Outros oradores na comemoração acadêmica de Wittenberg elogiaram Melanchthon como a "luz das boas artes" (bonarum artium lumen) Seus estudos em filologia e história, filosofia e retórica, física e matemática, eles argumentaram, forneceram a base para a cultura contemporânea. Esses Studia deve, portanto, ser preservado, expandido e defendido. Onde quer que humanitas foi valorizado - mesmo no mundo católico, segundo eles - Melanchthon era celebrado. Nota de rodapé 80 O "professor universal da Alemanha" não pertencia a teólogos ou luteranos; era antes "o grande servo da humanidade" e pertencia a todos. Em um poema, Benjamin Gottlieb Lorenz Boden, mestre de artes de Wittenberg, um dos alunos de doutorado de Crucius e, a partir de 1766, professor de antiguidades de Wittenberg, elogiou Melanchthon pela heróica 'luta contra a ignorância' e descreveu como ele - ou seu 'espírito' - elevou-se acima dos ataques de Flacius em seu próprio tempo ou de Leonhard Hütter em outro. Nota de rodapé 81 Titius inscreveu o interesse de Melanchthon pela física e matemática, junto com sua reputação como um observador de estrelas, na história de sua própria atividade intelectual: Melanchthon, afirmou ele, criou o cenário para as descobertas modernas relativas ao movimento planetário. Nota de rodapé 82

Além disso, Wittenberg realizou um serviço memorial público na Igreja do Castelo em 5 de maio de 1760. O reitor da universidade e professor de física, Georg Matthias Bose, presidiu o evento. A pesquisa de Bose em eletricidade, o novo ramo emergente da ciência, trouxe toda a força da vida intelectual de Wittenberg a um cenário europeu mais amplo que incluiu Londres, Paris e São Petersburgo. Sua correspondência científica abrangeu autoridades do Vaticano em Roma e acadêmicos muçulmanos em Istambul. Embora ele se mantivesse a par dos desenvolvimentos atuais, é claro, ele também alegou que seu antecessor, Melanchthon, "o estudioso mais famoso da Alemanha", foi sua grande fonte de inspiração.
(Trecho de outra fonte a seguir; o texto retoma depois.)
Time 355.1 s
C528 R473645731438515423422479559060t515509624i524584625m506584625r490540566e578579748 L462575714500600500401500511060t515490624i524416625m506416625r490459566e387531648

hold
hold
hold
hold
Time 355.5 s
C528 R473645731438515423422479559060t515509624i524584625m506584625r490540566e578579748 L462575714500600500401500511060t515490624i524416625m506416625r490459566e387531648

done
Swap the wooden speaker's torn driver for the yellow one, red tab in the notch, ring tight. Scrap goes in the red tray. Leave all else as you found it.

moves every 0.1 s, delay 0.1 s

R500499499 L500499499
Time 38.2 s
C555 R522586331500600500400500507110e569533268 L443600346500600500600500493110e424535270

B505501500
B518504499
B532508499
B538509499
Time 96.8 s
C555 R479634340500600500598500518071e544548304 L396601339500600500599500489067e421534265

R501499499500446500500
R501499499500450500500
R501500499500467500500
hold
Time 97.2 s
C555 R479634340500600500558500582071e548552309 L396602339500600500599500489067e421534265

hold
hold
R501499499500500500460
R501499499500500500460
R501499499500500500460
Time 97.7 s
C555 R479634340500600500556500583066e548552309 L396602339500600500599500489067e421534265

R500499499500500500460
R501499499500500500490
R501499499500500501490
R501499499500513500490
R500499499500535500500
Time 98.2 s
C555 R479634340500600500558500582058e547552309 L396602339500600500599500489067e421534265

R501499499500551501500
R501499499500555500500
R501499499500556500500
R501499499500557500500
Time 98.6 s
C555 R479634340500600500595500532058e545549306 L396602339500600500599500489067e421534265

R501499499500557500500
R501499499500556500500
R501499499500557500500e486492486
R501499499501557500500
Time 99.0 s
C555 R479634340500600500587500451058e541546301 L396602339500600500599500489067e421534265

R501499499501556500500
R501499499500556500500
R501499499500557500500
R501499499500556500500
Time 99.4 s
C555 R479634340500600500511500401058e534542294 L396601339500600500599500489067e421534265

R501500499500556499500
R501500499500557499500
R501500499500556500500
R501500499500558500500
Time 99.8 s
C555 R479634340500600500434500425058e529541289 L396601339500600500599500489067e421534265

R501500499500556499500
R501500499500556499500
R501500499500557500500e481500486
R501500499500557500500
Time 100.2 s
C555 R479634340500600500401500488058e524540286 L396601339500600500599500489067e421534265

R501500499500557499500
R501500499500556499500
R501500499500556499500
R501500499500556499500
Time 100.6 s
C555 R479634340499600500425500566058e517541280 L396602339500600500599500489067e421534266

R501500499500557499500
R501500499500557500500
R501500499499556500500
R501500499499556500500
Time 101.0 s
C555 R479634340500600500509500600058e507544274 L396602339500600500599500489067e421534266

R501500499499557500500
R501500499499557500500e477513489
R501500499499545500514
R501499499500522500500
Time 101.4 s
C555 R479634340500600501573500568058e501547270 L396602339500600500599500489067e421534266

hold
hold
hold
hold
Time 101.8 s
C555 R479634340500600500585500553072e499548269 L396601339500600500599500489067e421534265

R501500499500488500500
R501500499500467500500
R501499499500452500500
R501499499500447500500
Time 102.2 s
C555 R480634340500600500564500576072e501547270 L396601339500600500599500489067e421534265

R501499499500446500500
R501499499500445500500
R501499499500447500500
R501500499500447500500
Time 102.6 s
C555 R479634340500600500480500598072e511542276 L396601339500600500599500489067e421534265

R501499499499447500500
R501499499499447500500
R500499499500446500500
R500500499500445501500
Nota de rodapé 83 Adolph Julian Bose, filho do reitor e mestre de Wittenberg, fez uma homenagem a Melanchthon em termos semelhantes e compôs uma cantata para a ocasião. Nota de rodapé 84

Os endereços fora de Tübingen, Leipzig e Wittenberg tinham o mesmo teor - e muitas vezes vinham de pessoas com conexões com essas mesmas instituições. Em duas publicações de Görlitz, por exemplo, Friedrich Baumeister, ex-conferencista na faculdade de filosofia de Wittenberg, insistiu que as sementes que Melanchthon plantou em sua época haviam finalmente florescido nas idéias de Thomasius e Wolff. Nota de rodapé 85 Juntos, o encomia todos retratavam Melanchthon como o grande professor da Alemanha que operou no plano europeu como o reformador educacional pioneiro e construtor de instituições como o intelecto mais expansivo desde a antiguidade e como o restaurador não tanto da teologia, mas das artes e ciências. Reimpressões e relatórios favoráveis ​​de 1760 endereços circularam amplamente. Quase todos eles apareceram no diário de Gottsched, Das neueste aus der anmuthigen Gelehrsamkeite outros locais. Contra o pano de fundo da Guerra dos Sete Anos, quando até mesmo grande parte da Igreja do Castelo de Wittenberg - 'a igreja-mãe de todo luteranismo evangélico', como disse um teólogo contemporâneo, aquele 'belo templo' do qual 'o ensino do Evangelho surgiu primeiro estendido e espalhado para o resto do mundo '- seria reduzido a um monte de cinzas, os palestrantes clamavam pela paz e pela manutenção e promoção da bolsa de estudos, com base no legado de Melanchthon, para o bem da unidade espiritual dos' alemães nação 'e, na verdade, da Europa. Nota de rodapé 86 Em suma, Melanchthon tornou-se um Aufklärer antes de o Aufklärung.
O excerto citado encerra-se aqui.